MPP Lecture 5 - Cellular Membranes PDF

Summary

This document explains the structure and function of cell membranes. It discusses the components of the plasma membrane, the processes of diffusion, osmosis, facilitated diffusion, and active transport, along with the roles of different membrane proteins.

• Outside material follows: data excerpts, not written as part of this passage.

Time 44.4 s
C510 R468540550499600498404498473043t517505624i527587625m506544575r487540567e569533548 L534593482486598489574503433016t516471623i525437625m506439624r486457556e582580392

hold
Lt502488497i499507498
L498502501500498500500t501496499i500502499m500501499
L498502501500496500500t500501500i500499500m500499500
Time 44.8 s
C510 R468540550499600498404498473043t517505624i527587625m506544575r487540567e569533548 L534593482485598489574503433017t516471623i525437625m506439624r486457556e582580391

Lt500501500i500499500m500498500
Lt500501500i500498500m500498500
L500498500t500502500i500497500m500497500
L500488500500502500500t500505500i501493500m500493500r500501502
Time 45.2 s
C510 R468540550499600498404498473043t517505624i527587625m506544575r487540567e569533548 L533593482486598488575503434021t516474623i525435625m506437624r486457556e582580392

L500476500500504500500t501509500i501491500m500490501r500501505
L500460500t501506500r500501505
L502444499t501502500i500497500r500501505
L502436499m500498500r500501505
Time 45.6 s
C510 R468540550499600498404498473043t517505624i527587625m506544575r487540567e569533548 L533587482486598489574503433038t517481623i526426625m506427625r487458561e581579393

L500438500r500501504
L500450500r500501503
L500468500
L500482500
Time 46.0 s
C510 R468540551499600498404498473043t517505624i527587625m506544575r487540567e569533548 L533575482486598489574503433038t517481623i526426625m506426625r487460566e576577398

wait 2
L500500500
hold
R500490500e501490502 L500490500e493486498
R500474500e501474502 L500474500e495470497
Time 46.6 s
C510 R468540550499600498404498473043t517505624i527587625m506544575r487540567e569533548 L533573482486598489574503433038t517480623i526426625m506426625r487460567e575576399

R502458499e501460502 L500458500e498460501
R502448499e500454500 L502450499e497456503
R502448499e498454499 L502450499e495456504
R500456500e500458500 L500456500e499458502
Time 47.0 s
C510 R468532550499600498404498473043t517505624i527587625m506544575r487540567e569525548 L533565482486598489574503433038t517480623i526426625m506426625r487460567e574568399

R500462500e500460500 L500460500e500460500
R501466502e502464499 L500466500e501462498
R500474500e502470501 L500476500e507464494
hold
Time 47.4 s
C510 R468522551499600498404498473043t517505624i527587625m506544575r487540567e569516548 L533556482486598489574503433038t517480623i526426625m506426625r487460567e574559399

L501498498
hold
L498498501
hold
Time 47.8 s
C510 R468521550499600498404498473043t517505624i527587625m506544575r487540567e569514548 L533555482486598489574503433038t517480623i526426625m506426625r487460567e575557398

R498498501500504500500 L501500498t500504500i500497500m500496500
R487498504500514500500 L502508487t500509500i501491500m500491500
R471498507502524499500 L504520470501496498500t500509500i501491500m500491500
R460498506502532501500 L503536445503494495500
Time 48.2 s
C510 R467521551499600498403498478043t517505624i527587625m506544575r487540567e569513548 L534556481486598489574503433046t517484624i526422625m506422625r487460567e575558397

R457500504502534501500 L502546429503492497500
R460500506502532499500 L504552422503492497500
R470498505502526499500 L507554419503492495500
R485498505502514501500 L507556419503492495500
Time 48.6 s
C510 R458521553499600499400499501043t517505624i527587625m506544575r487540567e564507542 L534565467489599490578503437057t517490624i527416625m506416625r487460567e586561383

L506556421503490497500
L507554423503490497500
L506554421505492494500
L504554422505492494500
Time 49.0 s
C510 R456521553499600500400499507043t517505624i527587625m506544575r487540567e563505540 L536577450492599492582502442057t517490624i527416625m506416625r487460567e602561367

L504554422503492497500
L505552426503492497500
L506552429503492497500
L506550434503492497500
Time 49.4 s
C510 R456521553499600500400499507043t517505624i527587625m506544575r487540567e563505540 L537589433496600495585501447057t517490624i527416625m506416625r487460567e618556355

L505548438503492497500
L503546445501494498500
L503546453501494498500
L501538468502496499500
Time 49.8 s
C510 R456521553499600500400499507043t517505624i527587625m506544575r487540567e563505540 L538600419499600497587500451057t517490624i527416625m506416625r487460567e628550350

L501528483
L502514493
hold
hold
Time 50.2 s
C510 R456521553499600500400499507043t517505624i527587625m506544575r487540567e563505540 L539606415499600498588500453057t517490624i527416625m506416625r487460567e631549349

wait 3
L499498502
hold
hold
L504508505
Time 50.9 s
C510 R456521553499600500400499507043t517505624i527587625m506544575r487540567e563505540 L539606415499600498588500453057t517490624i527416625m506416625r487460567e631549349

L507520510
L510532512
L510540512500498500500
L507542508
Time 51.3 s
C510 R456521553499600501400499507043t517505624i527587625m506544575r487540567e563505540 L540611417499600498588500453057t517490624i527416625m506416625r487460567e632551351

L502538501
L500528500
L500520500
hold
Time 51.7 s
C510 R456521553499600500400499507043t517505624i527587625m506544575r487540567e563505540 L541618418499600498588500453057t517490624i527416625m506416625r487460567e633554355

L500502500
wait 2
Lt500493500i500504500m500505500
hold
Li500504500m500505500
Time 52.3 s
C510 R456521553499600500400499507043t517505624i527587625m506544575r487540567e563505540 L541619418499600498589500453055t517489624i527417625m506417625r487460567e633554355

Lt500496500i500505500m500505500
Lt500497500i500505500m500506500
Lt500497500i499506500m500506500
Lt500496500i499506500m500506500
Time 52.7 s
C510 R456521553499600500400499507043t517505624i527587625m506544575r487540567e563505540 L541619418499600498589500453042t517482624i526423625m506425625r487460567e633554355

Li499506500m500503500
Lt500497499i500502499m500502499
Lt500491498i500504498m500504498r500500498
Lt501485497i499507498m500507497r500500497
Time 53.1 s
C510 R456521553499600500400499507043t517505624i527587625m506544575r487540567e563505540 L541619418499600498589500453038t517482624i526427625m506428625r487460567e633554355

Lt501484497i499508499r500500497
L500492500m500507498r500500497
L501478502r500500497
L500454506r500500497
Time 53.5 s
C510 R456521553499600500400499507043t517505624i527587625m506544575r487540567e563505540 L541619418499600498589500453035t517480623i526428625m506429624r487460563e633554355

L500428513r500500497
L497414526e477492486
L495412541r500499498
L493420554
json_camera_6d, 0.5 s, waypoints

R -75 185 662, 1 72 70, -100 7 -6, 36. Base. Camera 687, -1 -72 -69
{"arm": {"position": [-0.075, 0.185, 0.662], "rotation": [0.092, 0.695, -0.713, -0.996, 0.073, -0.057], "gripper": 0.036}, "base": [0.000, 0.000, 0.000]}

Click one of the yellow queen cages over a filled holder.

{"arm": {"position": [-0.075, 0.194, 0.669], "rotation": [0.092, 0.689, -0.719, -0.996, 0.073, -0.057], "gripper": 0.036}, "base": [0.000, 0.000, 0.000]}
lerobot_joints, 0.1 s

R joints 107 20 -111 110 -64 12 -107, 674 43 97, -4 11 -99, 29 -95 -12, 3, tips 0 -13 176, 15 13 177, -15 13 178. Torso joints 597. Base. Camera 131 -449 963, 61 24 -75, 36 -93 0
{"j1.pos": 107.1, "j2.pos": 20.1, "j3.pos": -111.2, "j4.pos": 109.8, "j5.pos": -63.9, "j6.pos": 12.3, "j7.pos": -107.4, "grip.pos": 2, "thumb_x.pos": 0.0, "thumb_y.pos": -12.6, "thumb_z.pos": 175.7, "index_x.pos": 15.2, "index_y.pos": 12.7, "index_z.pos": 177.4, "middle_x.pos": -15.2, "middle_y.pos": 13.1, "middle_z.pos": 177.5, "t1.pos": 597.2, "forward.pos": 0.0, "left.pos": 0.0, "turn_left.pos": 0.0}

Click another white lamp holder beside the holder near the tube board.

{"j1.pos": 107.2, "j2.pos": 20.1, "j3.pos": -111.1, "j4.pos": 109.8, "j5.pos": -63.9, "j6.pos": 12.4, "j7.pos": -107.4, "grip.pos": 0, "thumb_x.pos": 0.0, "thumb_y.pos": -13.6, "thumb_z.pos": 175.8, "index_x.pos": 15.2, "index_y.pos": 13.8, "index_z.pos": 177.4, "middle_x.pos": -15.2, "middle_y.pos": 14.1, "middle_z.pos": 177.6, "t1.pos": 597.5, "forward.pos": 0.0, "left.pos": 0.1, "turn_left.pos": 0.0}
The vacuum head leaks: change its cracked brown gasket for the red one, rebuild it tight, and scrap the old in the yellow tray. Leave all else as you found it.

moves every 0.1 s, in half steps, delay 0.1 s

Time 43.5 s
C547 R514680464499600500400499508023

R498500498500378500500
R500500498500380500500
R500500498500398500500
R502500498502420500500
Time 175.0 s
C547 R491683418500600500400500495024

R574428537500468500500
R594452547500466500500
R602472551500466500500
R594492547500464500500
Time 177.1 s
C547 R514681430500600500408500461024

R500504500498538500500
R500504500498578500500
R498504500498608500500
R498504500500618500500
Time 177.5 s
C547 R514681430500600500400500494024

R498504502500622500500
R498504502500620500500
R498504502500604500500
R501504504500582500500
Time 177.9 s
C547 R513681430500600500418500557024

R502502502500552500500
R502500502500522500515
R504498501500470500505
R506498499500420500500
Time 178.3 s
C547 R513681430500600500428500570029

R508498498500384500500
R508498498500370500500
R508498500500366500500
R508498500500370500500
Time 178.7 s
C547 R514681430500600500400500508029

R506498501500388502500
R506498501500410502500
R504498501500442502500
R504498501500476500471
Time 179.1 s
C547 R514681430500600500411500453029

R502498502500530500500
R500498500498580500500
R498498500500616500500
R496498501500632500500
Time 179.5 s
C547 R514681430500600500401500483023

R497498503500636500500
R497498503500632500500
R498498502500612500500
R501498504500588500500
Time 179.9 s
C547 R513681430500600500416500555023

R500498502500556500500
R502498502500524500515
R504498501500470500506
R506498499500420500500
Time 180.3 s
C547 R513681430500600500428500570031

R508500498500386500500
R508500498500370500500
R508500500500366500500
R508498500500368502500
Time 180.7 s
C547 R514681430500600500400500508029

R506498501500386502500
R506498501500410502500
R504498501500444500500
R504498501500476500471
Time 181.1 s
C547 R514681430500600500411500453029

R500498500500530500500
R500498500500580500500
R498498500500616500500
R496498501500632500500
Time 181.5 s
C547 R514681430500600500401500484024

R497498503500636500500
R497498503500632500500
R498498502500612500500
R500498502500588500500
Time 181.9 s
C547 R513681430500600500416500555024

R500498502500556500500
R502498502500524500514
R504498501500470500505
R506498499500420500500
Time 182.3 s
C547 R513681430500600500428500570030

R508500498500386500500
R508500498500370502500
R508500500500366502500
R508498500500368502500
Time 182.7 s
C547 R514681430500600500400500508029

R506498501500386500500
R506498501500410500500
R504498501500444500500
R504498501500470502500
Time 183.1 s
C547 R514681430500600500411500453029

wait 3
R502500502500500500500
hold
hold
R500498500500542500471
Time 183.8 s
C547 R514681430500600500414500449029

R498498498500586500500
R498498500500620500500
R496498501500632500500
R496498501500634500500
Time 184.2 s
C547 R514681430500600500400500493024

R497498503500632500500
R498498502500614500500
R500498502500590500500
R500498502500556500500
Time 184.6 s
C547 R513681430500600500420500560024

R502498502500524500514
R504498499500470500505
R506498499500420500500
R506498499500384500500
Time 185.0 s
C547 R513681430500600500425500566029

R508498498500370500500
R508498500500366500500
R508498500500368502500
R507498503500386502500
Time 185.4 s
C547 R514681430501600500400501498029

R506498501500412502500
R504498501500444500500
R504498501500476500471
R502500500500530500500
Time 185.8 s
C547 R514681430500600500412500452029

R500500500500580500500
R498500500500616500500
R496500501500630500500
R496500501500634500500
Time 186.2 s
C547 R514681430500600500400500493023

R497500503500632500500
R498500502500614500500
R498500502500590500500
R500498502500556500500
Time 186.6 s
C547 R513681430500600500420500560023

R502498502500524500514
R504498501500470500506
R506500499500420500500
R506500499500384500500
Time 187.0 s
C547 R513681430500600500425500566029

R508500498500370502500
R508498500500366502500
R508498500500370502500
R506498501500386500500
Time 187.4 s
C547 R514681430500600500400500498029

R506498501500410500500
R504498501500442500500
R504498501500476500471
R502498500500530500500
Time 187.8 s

It provides a foundational understanding of cellular transport mechanisms.

Full Transcript

1. Describe the relative composition and size of body fluid compartments.
- Body is comprised of ~55-60% fluid, with the remaining mass being solid tissues
such as vessels and organ tissue.
- All cells are surrounded by extracellular fluid.
- Cells within the circulation are surrounded by blood/plasma
- Cells outside the circulation are surrounded by interstitial fluid
- When talking about intracellular fluid, this is fluid inside all cells, regardless of
location (interstitial vs blood/plasma)

ECF: high in Na+, Cl-, Ca2+, HCO-3

ICF: high in K+, free protein

2. Explain the structure of the plasma membrane, including its lipid bilayer,
cholesterol content, and associated proteins, emphasizing how these
components contribute to membrane fluidity and cellular homeostasis.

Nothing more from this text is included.